Utterly bonkers yet devilishly funny
17 October 2015 | by See all my reviews

My first taste of this year's BFI London Film Festival was Ben Wheatley's High-Rise, a film based on the 1975 novel of the same name by J.G. Ballard. High-Rise is one of the more bizarre films you could wish to see but its perfect blend of out-there characters and devilish humour make it one of the most mesmerising films of the last few years.

In 1975 London, Dr Robert Laing (Tom Hiddleston) is a young doctor seduced by the lifestyle in a high-rise, created by Anthony Royal (Jeremy Irons) as an isolated community cut off from the rest of society.

Laing meets many of the high-rise's residents and soon realises that normality isn't something easy to find on any of the floors. One of the residents, Richard Wilder (Luke Evans), who works as a documentary filmmaker, takes it upon himself to expose the class injustices that come as a way of life in the high-rise, causing a dangerous social situation to arise and social groups breaking up into violent tribes.

Believe it or not, High-Rise is the first Ben Wheatley film I have seen however, if this is anything to go by, I will need to check out the rest of his filmography right away. Wheatley has that rare quality as a filmmaker to make a film feel unique within its genre, with High- Rise being quite unlike many thrillers I've ever seen.

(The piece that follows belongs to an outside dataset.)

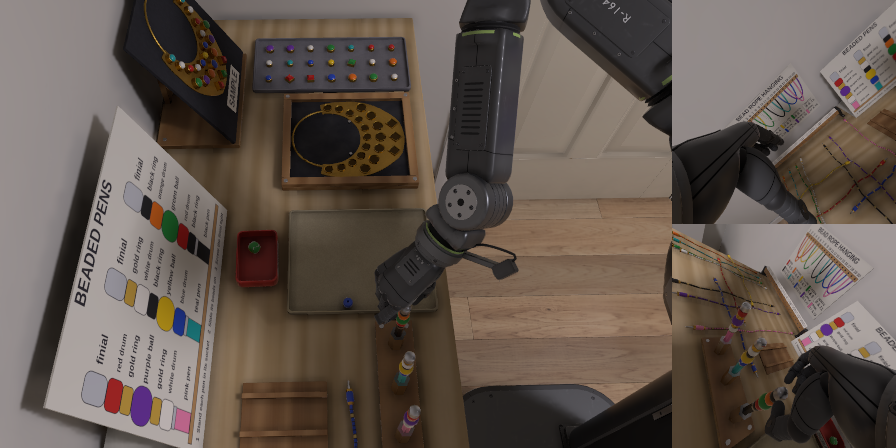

The film is brilliantly written by Amy Jump, a long time collaborator with Wheatley, with the twisted characters clashing throughout with the equally twisted screenplay devilishly weaving its way from floor to floor. The social commentary that both the book and film delves into regarding the developments in technology warping the human psyche is such an interesting aspect of the story and one that resonates very loud and clear in today's world.

The performances in High-Rise play a massive part in making it such an engrossing watch. Each and every one of the actors delves right into the psyche of their respective character and look like they're having an absolute blast taking them on such a downward spiral. Tom Hiddleston just oozes class and yet again delivers a fine performance, though for me, the most impressive performance comes from Luke Evans as the mentally tortured Wilder.

The film is also shot incredibly well, with Mark Tildesley's production design being brought to life through some wonderful cinematography from another long time collaborator with Wheatley, Laurie Rose. Clint Mansell's menacing score really does bring that sense of impending chaos to the fore and accompanies the film's visuals very effectively.

Of course, with any film as bonkers as High-Rise, comes the chance that audiences may feel alienated from the plot and characters however, if you are willing to switch your mind to escape mode, High-Rise may prove as captivating to you as it was to me.